Expressions are typed compositionally, with the following typing rules:
Literals and free variables are
CONST
s. Literals and symbols that appear free in the@dist
body are of typeCONST
.Arguments are
ARG
s. Symbols bound as arguments in the@dist
declaration have typeARG
in its body.Drawing from a distribution gives
RND
. Ifd
is a distribution, andx_i
are of typeARG
orCONST
,d(x_1, x_2, ...)
is of typeRND
.Functions of
CONST
s areCONST
s. Iff
is a deterministic function andx_i
are all of typeCONST
,f(x_1, x_2, ...)
is of typeCONST
.Functions of
CONST
s andARG
s areARG
s. Iff
is a differentiable function, and eachx_i
is either aCONST
or a scalarARG
(with at least onex_i
being anARG
), thenf(x_1, x_2, ...)
is of typeARG
.Functions of
CONST
s,ARG
s, andRND
s areRND
s.
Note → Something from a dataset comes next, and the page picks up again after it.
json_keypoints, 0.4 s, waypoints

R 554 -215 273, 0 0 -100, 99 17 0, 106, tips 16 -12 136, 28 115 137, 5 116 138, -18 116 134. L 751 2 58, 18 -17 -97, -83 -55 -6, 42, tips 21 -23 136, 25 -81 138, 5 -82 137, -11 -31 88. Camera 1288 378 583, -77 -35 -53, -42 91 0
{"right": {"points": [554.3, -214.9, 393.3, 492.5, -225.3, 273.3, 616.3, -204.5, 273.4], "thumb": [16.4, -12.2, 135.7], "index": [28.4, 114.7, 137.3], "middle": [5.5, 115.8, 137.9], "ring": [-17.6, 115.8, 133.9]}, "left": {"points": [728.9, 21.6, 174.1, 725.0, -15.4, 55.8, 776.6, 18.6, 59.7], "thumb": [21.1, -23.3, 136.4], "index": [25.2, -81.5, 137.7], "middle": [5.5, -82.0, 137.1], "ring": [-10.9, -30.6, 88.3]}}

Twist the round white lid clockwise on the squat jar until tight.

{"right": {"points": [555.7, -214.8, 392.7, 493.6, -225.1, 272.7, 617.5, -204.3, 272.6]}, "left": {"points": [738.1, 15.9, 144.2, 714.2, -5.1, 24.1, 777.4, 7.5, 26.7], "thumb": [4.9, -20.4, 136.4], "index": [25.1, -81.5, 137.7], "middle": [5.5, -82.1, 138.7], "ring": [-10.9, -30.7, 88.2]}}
Iff
is one of a special set of deterministic functions we've defined (+
,-
,*
,/
,exp
,log
,getindex
), and exactly one of its argumentsx_i
is of typeRND
, thenf(x_1, x_2, ...)
is of typeRND
.
One way to think about this, without all the rules, is that CONST
values are "contaminated" by interaction with ARG
values (becoming ARG
s themselves), and both CONST
and ARG
are "contaminated" by interaction with RND
. Thinking of the body as an AST, the journey from leaf node to root node always involves transitions in the direction of CONST -> ARG -> RND
, never in reverse.
Restrictions
Users may not reassign to arguments (like x
in the above example), and may not apply functions with side effects. Names bound to expressions of type RND
must be used only once. e.g., let x = normal(0, 1) in x + x
is not allowed.
Examples
Let's walk through some examples.
@dist f(x) = exp(normal(x, 1))
We can annotate with types:
1 :: CONST (by rule 1)
x :: ARG (by rule 2)
normal(x, 1) :: RND (by rule 3)
exp(normal(x, 1)) :: RND (by rule 6)
Here's another:
@dist function labeled_cat(labels, probs)
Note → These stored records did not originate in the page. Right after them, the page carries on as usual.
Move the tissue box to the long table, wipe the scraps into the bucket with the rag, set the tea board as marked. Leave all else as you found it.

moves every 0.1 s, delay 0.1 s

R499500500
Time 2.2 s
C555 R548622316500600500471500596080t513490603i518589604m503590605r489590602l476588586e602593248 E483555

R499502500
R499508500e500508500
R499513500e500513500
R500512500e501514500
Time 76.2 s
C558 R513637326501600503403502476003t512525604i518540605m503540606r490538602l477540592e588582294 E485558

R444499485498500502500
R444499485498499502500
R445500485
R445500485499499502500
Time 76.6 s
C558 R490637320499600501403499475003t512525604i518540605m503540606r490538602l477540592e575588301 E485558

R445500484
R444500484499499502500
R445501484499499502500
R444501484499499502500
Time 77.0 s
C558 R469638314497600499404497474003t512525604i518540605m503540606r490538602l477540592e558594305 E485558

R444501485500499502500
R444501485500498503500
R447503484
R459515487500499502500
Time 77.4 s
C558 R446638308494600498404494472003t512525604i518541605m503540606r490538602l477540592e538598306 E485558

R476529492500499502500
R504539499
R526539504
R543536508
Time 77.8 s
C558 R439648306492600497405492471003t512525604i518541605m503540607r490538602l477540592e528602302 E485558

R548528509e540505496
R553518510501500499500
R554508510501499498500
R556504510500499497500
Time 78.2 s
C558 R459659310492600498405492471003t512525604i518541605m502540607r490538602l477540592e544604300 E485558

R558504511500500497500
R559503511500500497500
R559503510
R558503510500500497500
index = categorical(probs)
labels[index]
end
And the types:
probs :: ARG (by rule 2)
categorical(probs) :: RND (by rule 3)
index :: RND (Julia assignment)
labels :: ARG (by rule 2)
labels[index] :: RND (by rule 6, f == getindex)
Note that getindex
is designed to work on anything indexible, not just vectors. So, for example, it also works with Dicts.
Another one (not as realistic, but it uses all the rules):
@dist function weird(x)
log(normal(exp(x), exp(x))) + (x * (2 + 3))
end
And the types:
2, 3 :: CONST (by rule 1)
2 + 3 :: CONST (by rule 4)
x :: ARG (by rule 2)
x * (2 + 3) :: ARG (by rule 5)
exp(x) :: ARG (by rule 5)
normal(exp(x), exp(x)) :: RND (by rule 3)
log(normal(exp(x), exp(x))) :: RND (by rule 6)
log(normal(exp(x), exp(x))) + (x * (2 + 3)) :: RND (by rule 6)
Defining New Distributions From Scratch
For distributions that cannot be expressed in the @dist
DSL, users can define a custom distribution by defining an (ordinary Julia) subtype of Gen.Distribution
and implementing the methods of the Distribution API. This method requires more custom code than using the @dist
DSL, but also affords more flexibility: arbitrary user-defined logic for sampling, PDF evaluation, etc.